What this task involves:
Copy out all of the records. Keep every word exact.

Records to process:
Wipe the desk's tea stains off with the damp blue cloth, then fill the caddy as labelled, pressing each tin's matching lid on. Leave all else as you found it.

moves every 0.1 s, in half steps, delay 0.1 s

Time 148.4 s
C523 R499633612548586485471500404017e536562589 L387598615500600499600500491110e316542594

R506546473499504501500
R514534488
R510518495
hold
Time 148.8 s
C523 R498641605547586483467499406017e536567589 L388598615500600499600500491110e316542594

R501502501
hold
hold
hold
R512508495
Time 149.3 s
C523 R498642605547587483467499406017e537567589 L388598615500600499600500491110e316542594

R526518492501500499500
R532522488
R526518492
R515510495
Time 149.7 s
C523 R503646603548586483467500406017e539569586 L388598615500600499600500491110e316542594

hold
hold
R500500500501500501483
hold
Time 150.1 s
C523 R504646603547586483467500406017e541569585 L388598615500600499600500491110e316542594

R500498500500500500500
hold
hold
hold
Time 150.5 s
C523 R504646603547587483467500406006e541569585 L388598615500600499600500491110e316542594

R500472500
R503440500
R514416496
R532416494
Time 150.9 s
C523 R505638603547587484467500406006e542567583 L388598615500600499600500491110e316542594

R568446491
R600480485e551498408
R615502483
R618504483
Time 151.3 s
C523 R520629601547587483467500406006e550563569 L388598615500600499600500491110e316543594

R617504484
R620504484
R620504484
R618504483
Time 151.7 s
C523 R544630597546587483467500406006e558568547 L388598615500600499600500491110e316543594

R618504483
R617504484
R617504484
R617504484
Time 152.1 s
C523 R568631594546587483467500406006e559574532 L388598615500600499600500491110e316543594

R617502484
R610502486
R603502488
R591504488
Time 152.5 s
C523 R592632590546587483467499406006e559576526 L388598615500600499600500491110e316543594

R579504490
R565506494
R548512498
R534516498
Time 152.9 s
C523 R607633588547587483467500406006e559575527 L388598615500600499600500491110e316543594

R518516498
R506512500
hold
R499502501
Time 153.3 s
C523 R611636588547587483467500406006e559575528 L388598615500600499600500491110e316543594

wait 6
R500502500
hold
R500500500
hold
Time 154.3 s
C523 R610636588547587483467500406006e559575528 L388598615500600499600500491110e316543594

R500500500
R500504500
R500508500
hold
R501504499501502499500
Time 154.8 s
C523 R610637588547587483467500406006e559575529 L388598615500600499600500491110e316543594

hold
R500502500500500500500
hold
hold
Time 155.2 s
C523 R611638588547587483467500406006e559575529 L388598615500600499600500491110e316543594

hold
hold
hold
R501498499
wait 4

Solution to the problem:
Wipe the desk's tea stains off with the damp blue cloth, then fill the caddy as labelled, pressing each tin's matching lid on. Leave all else as you found it.

moves every 0.1 s, in half steps, delay 0.1 s

Time 148.4 s
C523 R499633612548586485471500404017e536562589 L387598615500600499600500491110e316542594

R506546473499504501500
R514534488
R510518495
hold
Time 148.8 s
C523 R498641605547586483467499406017e536567589 L388598615500600499600500491110e316542594

R501502501
hold
hold
hold
R512508495
Time 149.3 s
C523 R498642605547587483467499406017e537567589 L388598615500600499600500491110e316542594

R526518492501500499500
R532522488
R526518492
R515510495
Time 149.7 s
C523 R503646603548586483467500406017e539569586 L388598615500600499600500491110e316542594

hold
hold
R500500500501500501483
hold
Time 150.1 s
C523 R504646603547586483467500406017e541569585 L388598615500600499600500491110e316542594

R500498500500500500500
hold
hold
hold
Time 150.5 s
C523 R504646603547587483467500406006e541569585 L388598615500600499600500491110e316542594

R500472500
R503440500
R514416496
R532416494
Time 150.9 s
C523 R505638603547587484467500406006e542567583 L388598615500600499600500491110e316542594

R568446491
R600480485e551498408
R615502483
R618504483
Time 151.3 s
C523 R520629601547587483467500406006e550563569 L388598615500600499600500491110e316543594

R617504484
R620504484
R620504484
R618504483
Time 151.7 s
C523 R544630597546587483467500406006e558568547 L388598615500600499600500491110e316543594

R618504483
R617504484
R617504484
R617504484
Time 152.1 s
C523 R568631594546587483467500406006e559574532 L388598615500600499600500491110e316543594

R617502484
R610502486
R603502488
R591504488
Time 152.5 s
C523 R592632590546587483467499406006e559576526 L388598615500600499600500491110e316543594

R579504490
R565506494
R548512498
R534516498
Time 152.9 s
C523 R607633588547587483467500406006e559575527 L388598615500600499600500491110e316543594

R518516498
R506512500
hold
R499502501
Time 153.3 s
C523 R611636588547587483467500406006e559575528 L388598615500600499600500491110e316543594

wait 6
R500502500
hold
R500500500
hold
Time 154.3 s
C523 R610636588547587483467500406006e559575528 L388598615500600499600500491110e316543594

R500500500
R500504500
R500508500
hold
R501504499501502499500
Time 154.8 s
C523 R610637588547587483467500406006e559575529 L388598615500600499600500491110e316543594

hold
R500502500500500500500
hold
hold
Time 155.2 s
C523 R611638588547587483467500406006e559575529 L388598615500600499600500491110e316543594

hold
hold
hold
R501498499
wait 4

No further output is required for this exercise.